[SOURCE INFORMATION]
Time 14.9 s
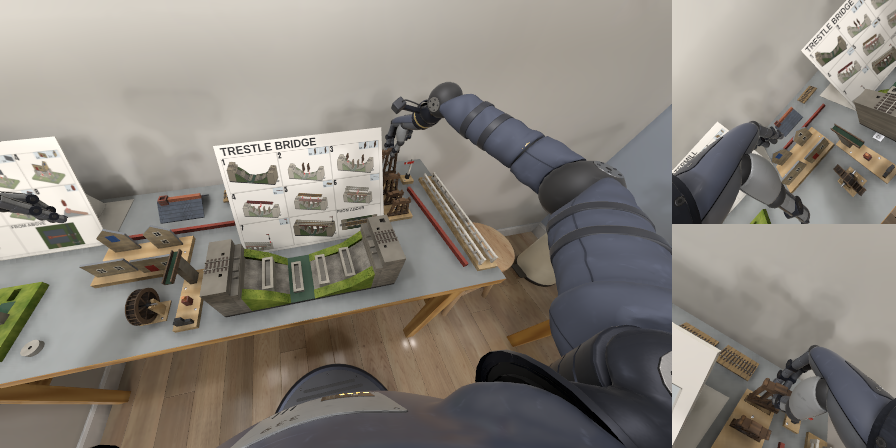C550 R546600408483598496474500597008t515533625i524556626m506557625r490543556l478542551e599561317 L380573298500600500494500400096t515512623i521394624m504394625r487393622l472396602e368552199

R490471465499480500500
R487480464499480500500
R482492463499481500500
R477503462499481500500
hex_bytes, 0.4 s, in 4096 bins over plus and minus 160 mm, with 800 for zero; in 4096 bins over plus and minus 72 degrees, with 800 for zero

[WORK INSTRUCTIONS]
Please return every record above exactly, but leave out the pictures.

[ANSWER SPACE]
Time 14.9 s
C550 R546600408483598496474500597008t515533625i524556626m506557625r490543556l478542551e599561317 L380573298500600500494500400096t515512623i521394624m504394625r487393622l472396602e368552199

R490471465499480500500
R487480464499480500500
R482492463499481500500
R477503462499481500500
hex_bytes, 0.4 s, in 4096 bins over plus and minus 160 mm, with 800 for zero; in 4096 bins over plus and minus 72 degrees, with 800 for zero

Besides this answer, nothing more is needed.